International Wood Fire Conference,  Flagstaff AZ
(download the msword file)

First take out your pencils and program book.  Malcolm is always spelled with 2 Ls and never a B or E. 
Two years ago at the symposium Japanese Ceramics: Cultural Roots and Contemporary Expressions, at the Ceramics Program at Harvard, a young potter from NH came up to me and asked: “Why bother?”
I knew immediately what he was asking, but no one had ever said it so directly.  His question was, why bother firing glazed pottery with wood?

My work has been mostly glazed and wood fired over my whole career.  I fire with pine for only 24 – 30 hours in 3 chambers so the ash effects are subtle in the front and modest in the rear of each chamber.

My answer was not about my work directly but about the history of pottery.  Until about 100 years ago or so, all pottery was fired with wood, charcoal, dung, straw, and perhaps some coal.  Oil, gas and electricity are all modern methods for firing pottery.

When I go to a museum I look at the proximity of the historical pot to the fire in order to understand the people and the culture that created each pot.  Was the pot made from highly refined materials, and completely protected from the fire?  Or was it made with coarse materials and fully exposed to the fire?  Or something in between?  High temperature or low?  Was the pot made in a period of high culture, or low?  Did the potter control all aspects of the pot or was it the result of a group effort?  We can get a sense of these issues even through the glass of the display case.  We can understand the attitude of the person who made the pot.

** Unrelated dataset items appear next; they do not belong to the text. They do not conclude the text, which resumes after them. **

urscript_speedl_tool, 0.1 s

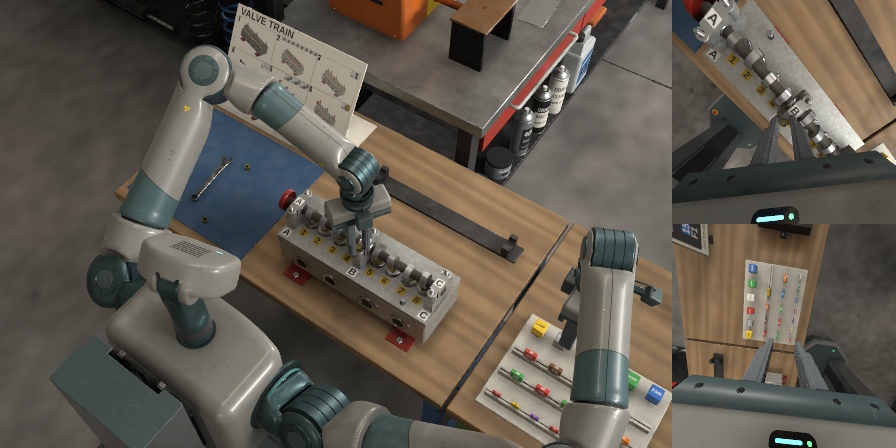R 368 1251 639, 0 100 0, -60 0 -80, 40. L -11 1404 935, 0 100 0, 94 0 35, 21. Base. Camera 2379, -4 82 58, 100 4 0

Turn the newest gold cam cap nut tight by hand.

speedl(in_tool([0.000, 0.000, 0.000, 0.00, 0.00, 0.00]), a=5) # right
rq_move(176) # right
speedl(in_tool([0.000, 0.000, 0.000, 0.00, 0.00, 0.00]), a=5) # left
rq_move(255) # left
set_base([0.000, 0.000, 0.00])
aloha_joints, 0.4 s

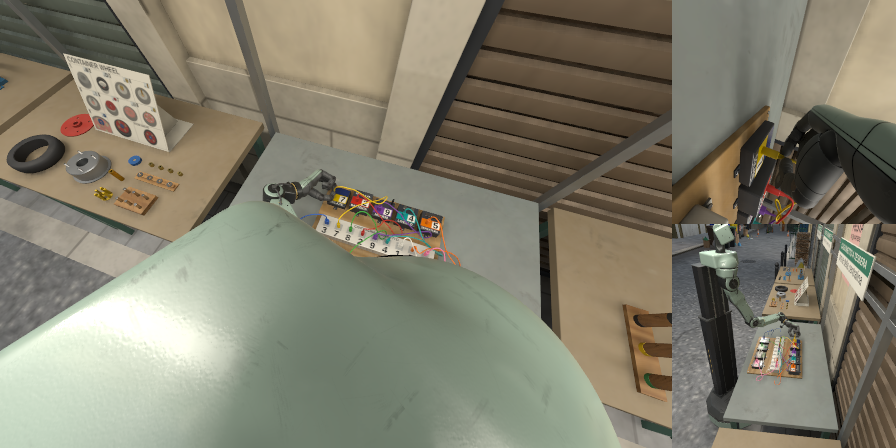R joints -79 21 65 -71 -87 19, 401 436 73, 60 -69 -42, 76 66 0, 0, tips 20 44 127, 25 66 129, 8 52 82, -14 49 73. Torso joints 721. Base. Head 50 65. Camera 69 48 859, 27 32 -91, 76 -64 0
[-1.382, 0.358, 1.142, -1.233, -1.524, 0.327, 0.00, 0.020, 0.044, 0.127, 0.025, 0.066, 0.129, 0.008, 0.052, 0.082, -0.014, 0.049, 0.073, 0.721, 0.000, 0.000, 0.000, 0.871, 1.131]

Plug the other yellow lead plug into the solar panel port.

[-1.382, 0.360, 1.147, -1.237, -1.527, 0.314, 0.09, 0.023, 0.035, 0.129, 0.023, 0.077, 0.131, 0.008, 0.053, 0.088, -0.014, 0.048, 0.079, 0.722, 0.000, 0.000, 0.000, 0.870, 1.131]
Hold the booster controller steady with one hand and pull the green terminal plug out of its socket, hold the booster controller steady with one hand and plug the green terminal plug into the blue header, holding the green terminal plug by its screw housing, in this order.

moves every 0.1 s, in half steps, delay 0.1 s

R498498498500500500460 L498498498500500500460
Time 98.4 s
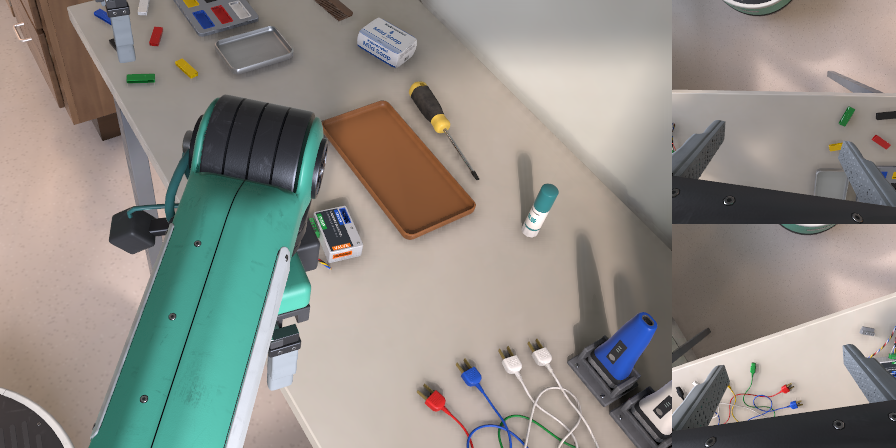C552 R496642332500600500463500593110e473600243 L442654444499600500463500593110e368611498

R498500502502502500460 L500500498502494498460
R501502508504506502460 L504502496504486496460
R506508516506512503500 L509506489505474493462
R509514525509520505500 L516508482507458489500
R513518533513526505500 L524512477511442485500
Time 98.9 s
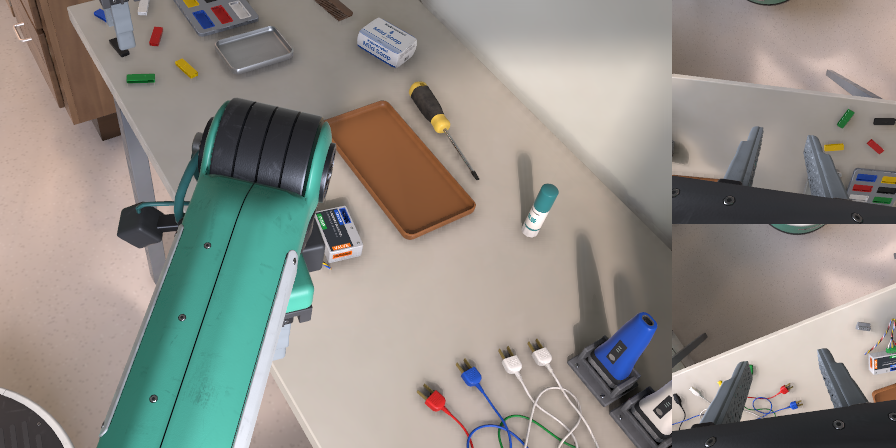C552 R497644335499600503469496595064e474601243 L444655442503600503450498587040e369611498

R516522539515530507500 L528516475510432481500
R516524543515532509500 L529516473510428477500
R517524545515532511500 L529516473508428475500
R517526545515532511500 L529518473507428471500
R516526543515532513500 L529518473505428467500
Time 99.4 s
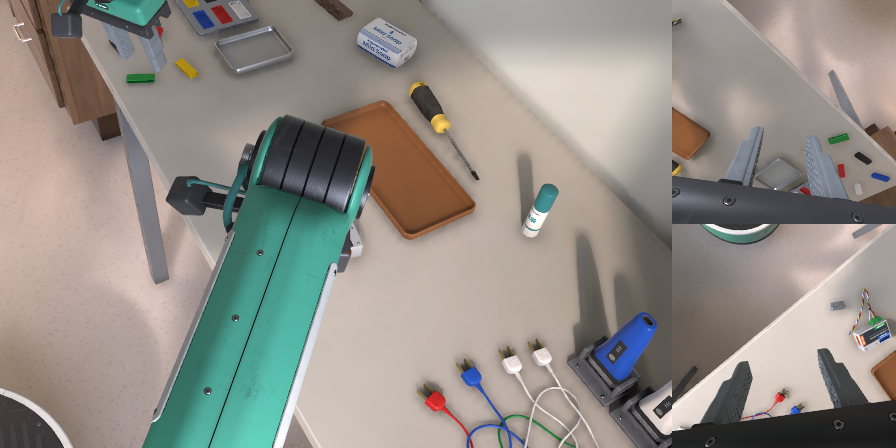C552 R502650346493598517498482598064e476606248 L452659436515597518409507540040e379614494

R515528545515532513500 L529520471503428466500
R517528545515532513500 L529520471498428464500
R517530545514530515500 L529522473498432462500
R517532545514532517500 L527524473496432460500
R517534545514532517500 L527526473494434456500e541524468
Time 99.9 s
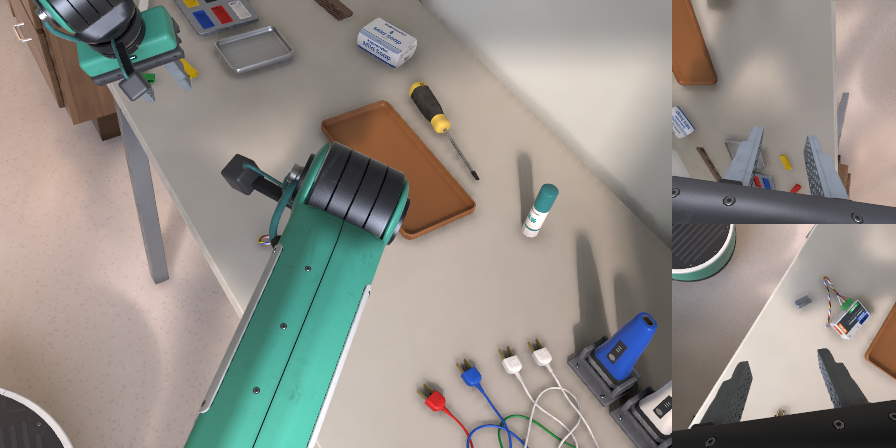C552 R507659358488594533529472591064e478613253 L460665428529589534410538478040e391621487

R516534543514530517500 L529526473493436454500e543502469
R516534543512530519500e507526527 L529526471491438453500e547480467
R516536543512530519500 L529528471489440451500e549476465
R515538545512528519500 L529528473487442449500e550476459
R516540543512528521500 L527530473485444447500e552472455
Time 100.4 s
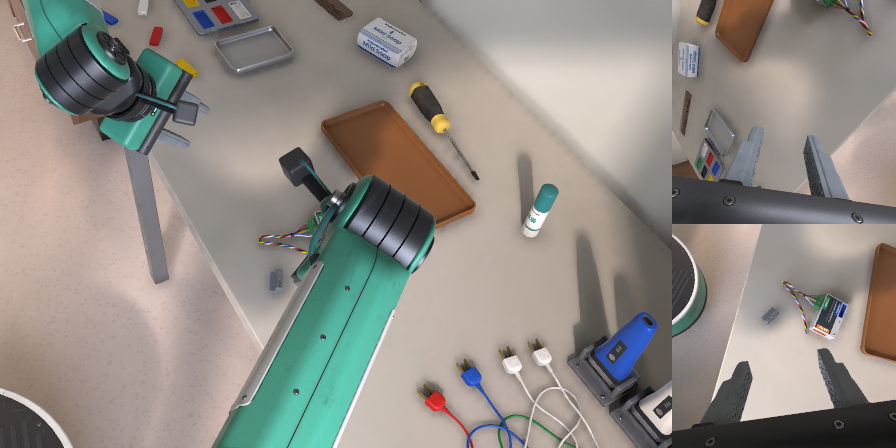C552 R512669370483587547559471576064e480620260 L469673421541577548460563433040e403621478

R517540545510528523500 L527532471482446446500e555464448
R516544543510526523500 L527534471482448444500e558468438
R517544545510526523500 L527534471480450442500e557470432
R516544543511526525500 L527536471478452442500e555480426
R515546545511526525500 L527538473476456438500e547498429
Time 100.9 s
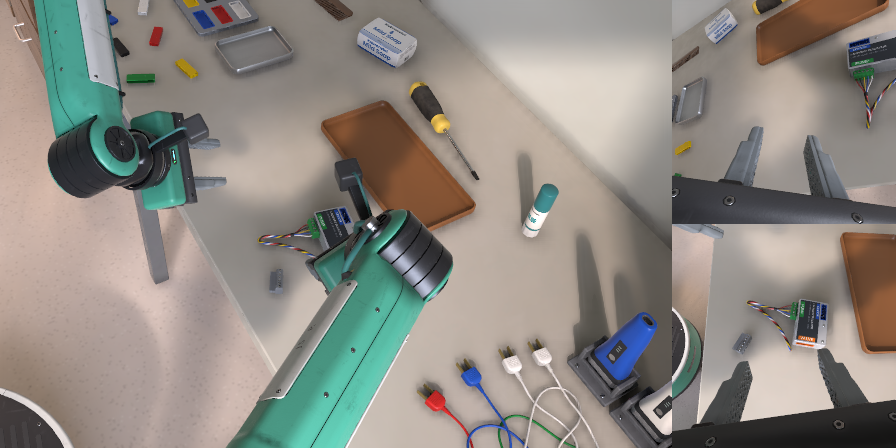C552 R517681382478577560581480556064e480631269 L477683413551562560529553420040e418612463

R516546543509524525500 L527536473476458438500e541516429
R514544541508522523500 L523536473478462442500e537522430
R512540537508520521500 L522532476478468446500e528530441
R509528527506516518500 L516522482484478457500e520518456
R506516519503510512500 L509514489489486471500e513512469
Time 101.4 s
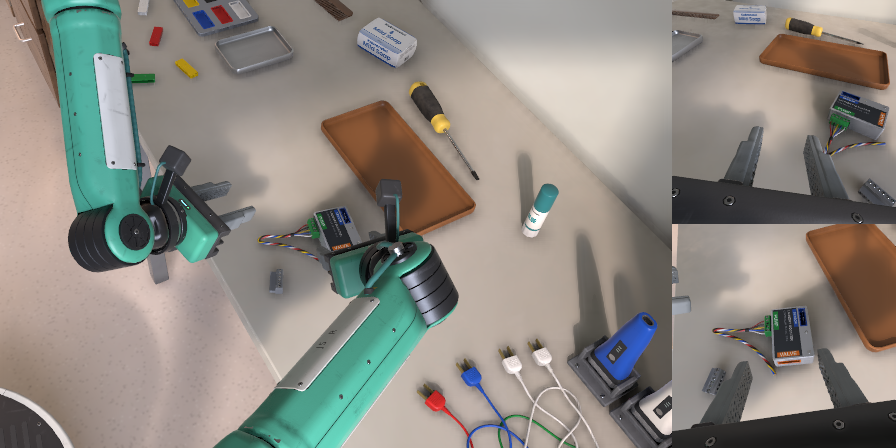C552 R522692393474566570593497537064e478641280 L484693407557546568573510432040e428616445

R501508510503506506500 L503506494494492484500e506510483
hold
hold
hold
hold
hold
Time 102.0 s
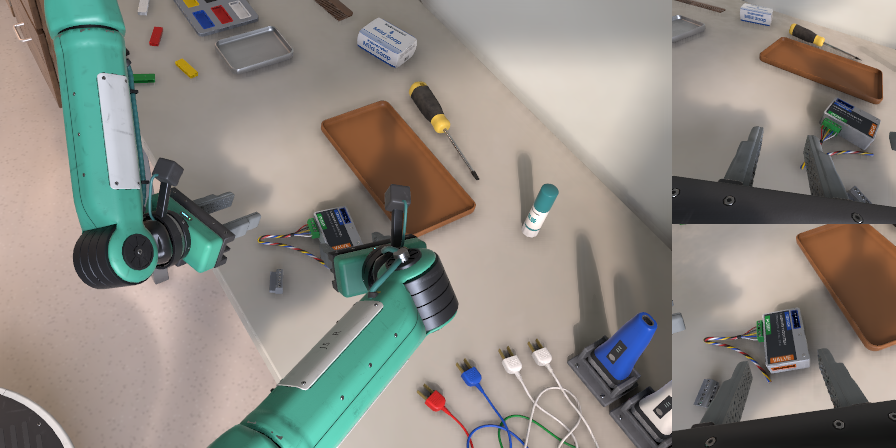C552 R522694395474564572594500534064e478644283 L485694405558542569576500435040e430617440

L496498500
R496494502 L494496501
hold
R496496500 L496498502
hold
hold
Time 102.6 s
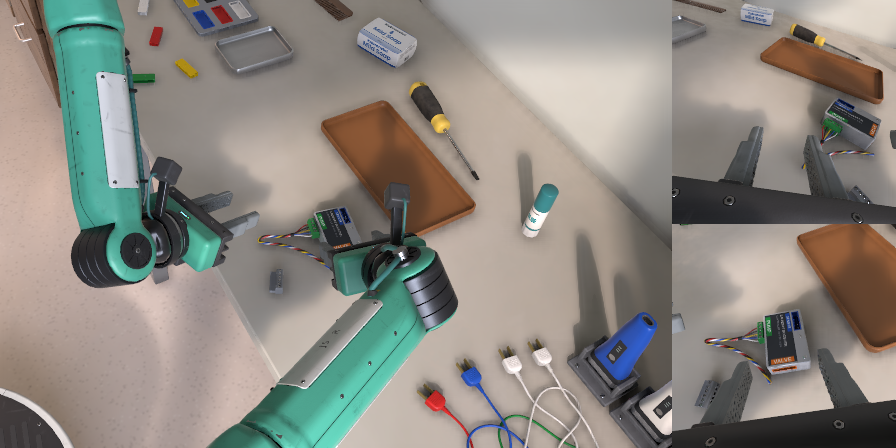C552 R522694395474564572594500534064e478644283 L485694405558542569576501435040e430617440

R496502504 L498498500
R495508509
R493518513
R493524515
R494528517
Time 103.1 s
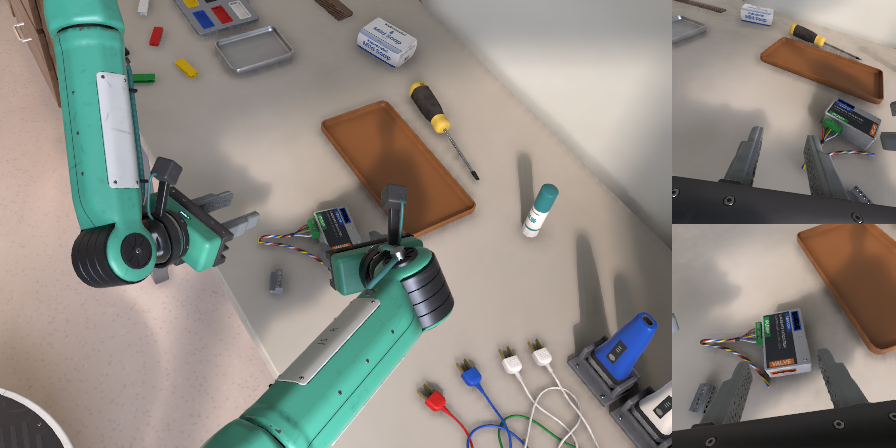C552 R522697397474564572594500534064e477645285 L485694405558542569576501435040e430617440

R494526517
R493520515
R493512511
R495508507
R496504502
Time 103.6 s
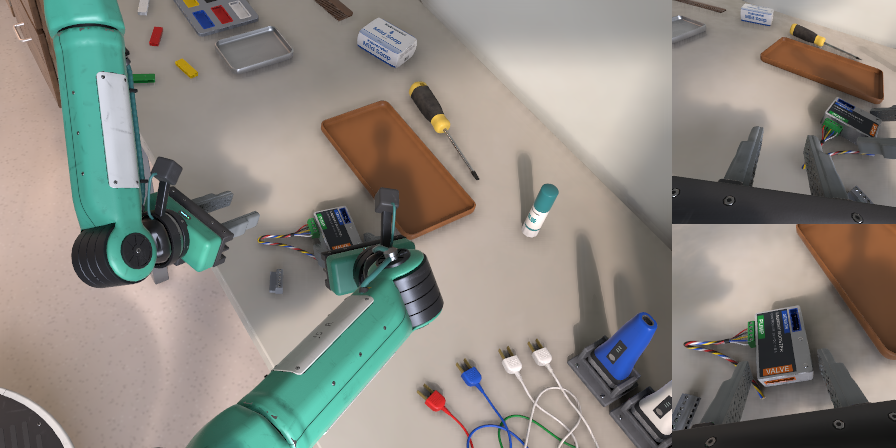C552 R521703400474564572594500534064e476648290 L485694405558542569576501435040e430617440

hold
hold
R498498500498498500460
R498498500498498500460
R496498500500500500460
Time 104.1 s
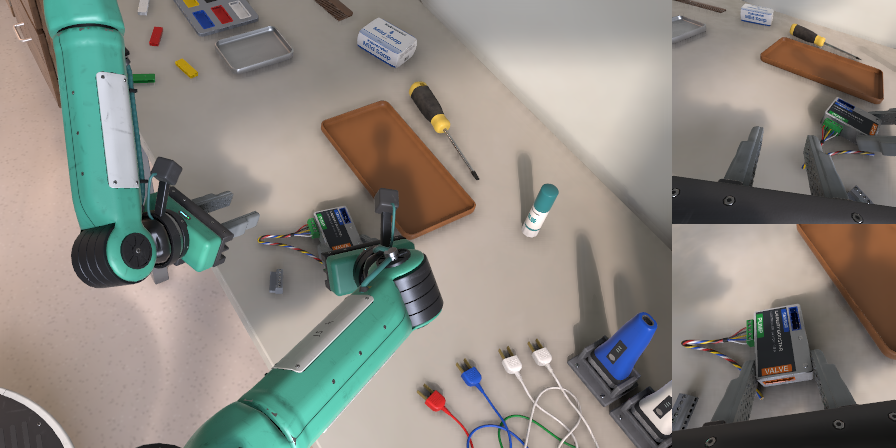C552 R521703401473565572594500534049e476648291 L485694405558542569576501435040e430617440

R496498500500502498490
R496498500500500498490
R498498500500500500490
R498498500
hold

I am strongly influenced by 7 years under Japanese teachers.  I don’t want to go back to historical models, but by firing with wood my work “may” measure up to historical qualities of glaze surface, color and texture.  Glaze quality depends on many things, among them iron content in the clay and clay color; the glaze ingredients; glaze thickness; rate of temperature increase, which affects the size of the bubbles within the melt; atmospheric conditions throughout firing and cooling; final temperature; duration of cooling, etc. Then there are the effects of the flame pattern, the volatilized salts in the wood, the fly ash, and wood ash deposits.  Each chamber of my kiln fires at different rates with significant differences from front to back.  My glazes work at cone 10 at the back floor all the way to cone 14 at the top front.  My kiln weighs 30,000 pounds and cools for 5 days.  I like the risk of the wood fire, giving up control for the pot to become itself.  I like the soft melt at the back of the chamber, and I like the juicy melt of the high temperature at the front. I like being part of the process.  Gas kilns just don’t do it for me.

When I moved to Japan in 1967 after doing an MFA in Japanese ceramics, I might have studied Kyoto porcelain, or Iga ware, but Karatsu met with my personality.  I like to make pots, and fire them, lots of them, and for use.  I am happy firing through the night, but only one night.  We all have to do what  is right for each of us.  I like the unspoken communication that takes place when a pot is passed around a table and each person takes something different from the experience.

Now I am close to retiring from functional pots, not stopping, but putting my energy into sculpture.  I am extruding Georgia brick clay, altering and assembling forms to fire at cone 3. I bring the whole kiln up to temperature 2 or more times in 24 hours, using no shelves but not tumble stacked.  I am seeking soft matte black surfaces with some reds peeking through, and the random effects beyond my control.